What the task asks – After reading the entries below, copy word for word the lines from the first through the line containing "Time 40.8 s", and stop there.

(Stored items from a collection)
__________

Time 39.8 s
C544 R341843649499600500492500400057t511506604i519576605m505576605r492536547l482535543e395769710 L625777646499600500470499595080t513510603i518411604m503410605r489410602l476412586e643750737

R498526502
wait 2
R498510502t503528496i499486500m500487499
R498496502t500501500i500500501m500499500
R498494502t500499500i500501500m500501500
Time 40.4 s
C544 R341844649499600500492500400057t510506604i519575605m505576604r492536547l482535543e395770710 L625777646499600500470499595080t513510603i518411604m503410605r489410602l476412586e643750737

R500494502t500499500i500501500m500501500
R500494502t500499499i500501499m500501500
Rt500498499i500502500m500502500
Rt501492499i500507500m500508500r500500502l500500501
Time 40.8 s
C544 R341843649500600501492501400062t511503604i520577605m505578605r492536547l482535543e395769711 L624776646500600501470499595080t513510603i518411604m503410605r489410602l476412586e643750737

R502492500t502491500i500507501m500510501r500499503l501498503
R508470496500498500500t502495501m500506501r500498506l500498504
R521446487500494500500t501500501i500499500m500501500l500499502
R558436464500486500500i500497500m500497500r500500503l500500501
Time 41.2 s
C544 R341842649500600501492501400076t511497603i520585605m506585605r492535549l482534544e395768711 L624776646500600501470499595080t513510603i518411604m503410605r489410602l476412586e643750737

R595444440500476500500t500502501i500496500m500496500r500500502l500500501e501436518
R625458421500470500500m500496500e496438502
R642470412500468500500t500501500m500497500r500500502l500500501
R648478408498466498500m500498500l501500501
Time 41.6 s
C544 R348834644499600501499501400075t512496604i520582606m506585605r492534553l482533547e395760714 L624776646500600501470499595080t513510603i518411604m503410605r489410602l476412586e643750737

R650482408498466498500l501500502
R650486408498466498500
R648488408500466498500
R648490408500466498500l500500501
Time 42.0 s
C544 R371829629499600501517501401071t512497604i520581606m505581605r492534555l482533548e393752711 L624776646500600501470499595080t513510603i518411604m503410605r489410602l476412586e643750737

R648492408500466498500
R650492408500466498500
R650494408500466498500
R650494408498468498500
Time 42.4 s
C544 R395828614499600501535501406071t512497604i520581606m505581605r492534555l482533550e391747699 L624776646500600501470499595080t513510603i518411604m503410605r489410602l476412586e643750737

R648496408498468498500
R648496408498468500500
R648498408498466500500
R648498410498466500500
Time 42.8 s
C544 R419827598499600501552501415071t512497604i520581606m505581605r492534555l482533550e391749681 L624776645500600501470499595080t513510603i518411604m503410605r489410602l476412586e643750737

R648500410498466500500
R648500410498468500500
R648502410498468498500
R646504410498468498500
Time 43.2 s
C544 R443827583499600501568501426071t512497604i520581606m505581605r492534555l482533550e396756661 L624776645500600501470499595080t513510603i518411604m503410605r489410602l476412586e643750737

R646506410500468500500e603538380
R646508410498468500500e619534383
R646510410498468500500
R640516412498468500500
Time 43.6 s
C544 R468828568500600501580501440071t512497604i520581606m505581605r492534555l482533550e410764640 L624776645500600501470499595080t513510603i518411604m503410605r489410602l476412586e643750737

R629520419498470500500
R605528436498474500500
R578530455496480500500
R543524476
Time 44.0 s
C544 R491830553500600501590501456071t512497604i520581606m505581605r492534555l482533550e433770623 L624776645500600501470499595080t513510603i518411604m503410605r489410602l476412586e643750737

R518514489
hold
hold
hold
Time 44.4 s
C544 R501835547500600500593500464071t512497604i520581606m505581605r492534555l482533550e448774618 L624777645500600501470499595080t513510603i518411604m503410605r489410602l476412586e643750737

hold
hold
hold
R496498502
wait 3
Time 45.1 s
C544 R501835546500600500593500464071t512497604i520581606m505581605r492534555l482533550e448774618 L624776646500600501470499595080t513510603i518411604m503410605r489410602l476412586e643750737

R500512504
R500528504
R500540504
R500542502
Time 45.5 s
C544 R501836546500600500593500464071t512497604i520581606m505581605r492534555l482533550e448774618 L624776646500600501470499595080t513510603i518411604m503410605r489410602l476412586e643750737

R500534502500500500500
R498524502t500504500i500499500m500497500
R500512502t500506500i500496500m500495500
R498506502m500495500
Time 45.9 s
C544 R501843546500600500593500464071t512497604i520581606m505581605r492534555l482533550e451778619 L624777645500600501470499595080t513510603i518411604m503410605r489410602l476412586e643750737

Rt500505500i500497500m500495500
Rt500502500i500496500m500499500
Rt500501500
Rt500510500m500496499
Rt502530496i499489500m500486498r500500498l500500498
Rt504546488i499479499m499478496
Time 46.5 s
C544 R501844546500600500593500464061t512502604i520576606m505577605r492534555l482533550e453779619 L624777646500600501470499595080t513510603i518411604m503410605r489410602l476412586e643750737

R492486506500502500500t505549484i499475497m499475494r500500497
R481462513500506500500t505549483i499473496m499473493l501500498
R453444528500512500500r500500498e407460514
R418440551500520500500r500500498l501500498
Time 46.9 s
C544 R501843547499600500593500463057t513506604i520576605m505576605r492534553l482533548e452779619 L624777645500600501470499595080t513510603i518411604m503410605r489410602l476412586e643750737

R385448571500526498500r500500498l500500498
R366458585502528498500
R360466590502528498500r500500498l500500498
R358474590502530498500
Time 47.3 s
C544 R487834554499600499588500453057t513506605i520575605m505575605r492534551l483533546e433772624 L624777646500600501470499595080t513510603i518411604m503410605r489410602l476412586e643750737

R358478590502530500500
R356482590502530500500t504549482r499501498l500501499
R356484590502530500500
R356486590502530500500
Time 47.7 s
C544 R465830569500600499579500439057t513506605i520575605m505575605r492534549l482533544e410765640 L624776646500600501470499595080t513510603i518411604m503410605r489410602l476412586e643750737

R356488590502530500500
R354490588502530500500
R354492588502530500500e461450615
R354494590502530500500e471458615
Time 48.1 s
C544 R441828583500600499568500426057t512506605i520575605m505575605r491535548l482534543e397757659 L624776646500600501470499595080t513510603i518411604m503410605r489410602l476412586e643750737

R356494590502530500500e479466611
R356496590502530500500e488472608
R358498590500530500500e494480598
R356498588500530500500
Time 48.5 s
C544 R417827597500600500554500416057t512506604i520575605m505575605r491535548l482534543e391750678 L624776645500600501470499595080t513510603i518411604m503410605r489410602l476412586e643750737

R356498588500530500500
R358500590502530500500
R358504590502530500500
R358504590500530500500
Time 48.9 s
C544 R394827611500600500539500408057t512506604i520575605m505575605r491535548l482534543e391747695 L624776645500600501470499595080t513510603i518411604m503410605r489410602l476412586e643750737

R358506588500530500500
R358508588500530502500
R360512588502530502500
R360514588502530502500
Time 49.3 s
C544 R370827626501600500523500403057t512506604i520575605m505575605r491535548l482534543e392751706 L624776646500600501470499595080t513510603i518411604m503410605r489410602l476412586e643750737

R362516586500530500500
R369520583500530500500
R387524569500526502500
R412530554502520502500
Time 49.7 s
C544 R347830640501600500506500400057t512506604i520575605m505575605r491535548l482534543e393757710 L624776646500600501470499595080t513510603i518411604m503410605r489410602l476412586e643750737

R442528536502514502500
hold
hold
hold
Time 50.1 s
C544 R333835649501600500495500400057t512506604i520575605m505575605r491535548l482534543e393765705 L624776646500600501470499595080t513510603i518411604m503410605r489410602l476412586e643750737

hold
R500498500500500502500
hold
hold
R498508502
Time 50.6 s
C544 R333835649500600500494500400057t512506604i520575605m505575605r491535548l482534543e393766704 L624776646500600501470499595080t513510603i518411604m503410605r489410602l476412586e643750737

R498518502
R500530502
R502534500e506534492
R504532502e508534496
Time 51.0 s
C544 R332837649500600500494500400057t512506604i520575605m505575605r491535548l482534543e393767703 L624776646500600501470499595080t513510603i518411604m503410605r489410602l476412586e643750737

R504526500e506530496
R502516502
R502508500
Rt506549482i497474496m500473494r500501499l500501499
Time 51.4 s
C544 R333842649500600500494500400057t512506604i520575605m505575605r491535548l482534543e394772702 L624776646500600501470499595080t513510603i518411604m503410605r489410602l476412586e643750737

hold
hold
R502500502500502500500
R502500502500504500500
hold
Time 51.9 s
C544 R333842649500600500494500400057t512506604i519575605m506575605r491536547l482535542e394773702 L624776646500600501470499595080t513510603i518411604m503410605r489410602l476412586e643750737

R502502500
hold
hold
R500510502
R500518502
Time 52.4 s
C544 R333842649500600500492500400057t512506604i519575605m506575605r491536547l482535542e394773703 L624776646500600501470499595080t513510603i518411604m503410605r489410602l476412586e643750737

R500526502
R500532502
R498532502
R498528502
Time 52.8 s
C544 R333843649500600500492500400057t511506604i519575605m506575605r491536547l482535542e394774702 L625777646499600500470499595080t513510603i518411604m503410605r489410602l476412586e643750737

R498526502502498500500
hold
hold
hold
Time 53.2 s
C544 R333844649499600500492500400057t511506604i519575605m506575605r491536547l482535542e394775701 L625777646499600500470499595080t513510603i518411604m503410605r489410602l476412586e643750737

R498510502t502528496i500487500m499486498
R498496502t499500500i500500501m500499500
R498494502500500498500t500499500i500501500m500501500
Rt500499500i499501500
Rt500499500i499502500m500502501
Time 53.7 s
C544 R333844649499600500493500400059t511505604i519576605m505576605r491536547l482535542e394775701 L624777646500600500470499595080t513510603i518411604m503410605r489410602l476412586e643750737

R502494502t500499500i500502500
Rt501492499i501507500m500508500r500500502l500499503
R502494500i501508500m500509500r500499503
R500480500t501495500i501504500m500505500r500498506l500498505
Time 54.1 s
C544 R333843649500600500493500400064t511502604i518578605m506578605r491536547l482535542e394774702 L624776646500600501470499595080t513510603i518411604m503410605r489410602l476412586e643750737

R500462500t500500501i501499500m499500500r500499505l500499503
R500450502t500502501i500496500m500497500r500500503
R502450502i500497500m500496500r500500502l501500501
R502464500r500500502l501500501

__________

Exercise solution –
Time 39.8 s
C544 R341843649499600500492500400057t511506604i519576605m505576605r492536547l482535543e395769710 L625777646499600500470499595080t513510603i518411604m503410605r489410602l476412586e643750737

R498526502
wait 2
R498510502t503528496i499486500m500487499
R498496502t500501500i500500501m500499500
R498494502t500499500i500501500m500501500
Time 40.4 s
C544 R341844649499600500492500400057t510506604i519575605m505576604r492536547l482535543e395770710 L625777646499600500470499595080t513510603i518411604m503410605r489410602l476412586e643750737

R500494502t500499500i500501500m500501500
R500494502t500499499i500501499m500501500
Rt500498499i500502500m500502500
Rt501492499i500507500m500508500r500500502l500500501
Time 40.8 s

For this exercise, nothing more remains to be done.